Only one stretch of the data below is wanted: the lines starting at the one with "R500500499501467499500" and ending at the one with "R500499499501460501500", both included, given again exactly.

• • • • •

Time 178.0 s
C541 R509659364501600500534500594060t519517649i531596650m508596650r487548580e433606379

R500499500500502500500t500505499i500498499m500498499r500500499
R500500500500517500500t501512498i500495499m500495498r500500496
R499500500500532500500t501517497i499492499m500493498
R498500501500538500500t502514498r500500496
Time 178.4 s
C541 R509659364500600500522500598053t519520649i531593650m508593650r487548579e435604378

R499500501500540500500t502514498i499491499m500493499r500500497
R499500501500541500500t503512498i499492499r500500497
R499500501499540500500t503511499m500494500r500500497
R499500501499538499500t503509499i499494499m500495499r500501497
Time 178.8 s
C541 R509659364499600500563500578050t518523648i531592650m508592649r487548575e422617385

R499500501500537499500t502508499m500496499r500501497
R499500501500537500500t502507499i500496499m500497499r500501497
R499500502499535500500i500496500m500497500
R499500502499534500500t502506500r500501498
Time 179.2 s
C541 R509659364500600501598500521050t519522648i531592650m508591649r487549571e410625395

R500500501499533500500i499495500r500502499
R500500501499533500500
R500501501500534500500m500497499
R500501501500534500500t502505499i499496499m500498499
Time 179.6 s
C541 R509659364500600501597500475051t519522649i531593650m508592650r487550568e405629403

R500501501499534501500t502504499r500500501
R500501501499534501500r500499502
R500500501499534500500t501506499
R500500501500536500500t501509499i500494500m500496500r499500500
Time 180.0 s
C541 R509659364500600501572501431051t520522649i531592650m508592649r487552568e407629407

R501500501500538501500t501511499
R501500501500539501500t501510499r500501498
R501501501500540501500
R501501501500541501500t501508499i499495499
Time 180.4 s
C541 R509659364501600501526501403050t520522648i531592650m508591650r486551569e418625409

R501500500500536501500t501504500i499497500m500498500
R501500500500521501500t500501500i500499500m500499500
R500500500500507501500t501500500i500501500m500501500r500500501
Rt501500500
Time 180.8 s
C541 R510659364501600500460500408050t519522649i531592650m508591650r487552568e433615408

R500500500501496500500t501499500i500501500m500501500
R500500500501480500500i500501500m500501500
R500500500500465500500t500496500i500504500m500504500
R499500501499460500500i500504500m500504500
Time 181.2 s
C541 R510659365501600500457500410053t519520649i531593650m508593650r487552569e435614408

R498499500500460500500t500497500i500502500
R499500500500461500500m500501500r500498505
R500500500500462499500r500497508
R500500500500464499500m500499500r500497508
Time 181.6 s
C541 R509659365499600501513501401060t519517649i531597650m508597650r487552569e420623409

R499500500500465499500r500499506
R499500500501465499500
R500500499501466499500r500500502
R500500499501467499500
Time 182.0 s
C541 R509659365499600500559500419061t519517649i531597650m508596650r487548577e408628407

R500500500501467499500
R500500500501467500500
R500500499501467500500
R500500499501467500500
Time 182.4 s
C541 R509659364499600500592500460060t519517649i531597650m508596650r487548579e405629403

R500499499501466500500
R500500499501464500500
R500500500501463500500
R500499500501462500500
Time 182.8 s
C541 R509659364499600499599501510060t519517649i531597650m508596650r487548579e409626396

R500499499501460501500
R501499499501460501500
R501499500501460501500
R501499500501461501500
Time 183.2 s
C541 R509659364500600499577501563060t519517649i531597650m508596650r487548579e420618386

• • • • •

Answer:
R500500499501467499500
Time 182.0 s
C541 R509659365499600500559500419061t519517649i531597650m508596650r487548577e408628407

R500500500501467499500
R500500500501467500500
R500500499501467500500
R500500499501467500500
Time 182.4 s
C541 R509659364499600500592500460060t519517649i531597650m508596650r487548579e405629403

R500499499501466500500
R500500499501464500500
R500500500501463500500
R500499500501462500500
Time 182.8 s
C541 R509659364499600499599501510060t519517649i531597650m508596650r487548579e409626396

R500499499501460501500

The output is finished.